By proactively rezoning properties prior to development deals, the city would be able to pressure developers, and indirectly banks and retailers, to play by its rules - not the other way around. Talks are underway to do just that along certain parts of the Beltline.

“Ninety percent of developers do the bare minimum that they’re required to do under zoning codes anywhere in the country,” Racicot says. “If the zoning lets them put up a cheaper building, they’ll do it. Fuqua’s not unique in that respect.”

Fuqua insists his company will move forward with the 800 Glenwood Ave. development unless it’s forced to stop. He’ll likely file a lawsuit within the next few weeks to challenge the “illegal” proposals. Lawyers for LaFarge, the concrete company that currently owns the property, and a few committed tenants are considering suing the city.
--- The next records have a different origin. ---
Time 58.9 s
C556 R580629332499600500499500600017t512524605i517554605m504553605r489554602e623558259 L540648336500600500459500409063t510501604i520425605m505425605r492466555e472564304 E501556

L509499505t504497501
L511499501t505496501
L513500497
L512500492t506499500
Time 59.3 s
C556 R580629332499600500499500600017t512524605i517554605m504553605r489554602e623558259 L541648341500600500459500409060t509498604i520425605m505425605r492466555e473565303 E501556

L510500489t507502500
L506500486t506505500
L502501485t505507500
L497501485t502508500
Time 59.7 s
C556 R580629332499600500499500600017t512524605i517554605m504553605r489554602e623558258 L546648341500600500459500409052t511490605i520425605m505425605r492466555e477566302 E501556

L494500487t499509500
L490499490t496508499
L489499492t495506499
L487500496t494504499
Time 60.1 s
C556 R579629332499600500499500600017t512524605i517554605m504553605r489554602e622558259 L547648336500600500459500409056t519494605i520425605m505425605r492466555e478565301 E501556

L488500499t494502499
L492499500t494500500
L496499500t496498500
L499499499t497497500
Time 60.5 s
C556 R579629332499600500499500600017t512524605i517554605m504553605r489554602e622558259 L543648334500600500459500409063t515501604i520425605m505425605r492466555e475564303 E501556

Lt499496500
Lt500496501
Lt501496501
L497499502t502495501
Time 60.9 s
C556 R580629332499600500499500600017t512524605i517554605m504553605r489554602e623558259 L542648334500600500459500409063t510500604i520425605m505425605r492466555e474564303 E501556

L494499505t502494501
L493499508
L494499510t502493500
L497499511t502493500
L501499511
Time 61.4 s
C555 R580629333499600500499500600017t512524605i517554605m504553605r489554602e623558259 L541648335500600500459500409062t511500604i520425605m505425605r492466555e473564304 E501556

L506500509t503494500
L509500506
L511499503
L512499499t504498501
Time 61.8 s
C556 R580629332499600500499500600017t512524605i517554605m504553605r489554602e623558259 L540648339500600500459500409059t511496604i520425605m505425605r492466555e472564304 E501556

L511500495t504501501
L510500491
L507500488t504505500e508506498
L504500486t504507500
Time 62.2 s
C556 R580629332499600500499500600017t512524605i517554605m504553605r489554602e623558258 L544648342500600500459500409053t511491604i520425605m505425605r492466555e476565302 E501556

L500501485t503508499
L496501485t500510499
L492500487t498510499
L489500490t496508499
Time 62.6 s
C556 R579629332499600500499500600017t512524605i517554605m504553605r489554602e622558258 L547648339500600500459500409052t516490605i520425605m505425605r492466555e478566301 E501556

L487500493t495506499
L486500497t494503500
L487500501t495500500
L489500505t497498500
Fuqua could conceivably walk away from the deal, but the odds of that happening are slim to none.

Following Council’s rezoning votes, Smith and her constituents gathered in City Hall to discuss the road ahead. Out in the atrium, Fuqua leaned against a brass railing, talked calmly on his cell phone, and plotted his next moves. When you see the whole world as property, there’s always a deal to be done.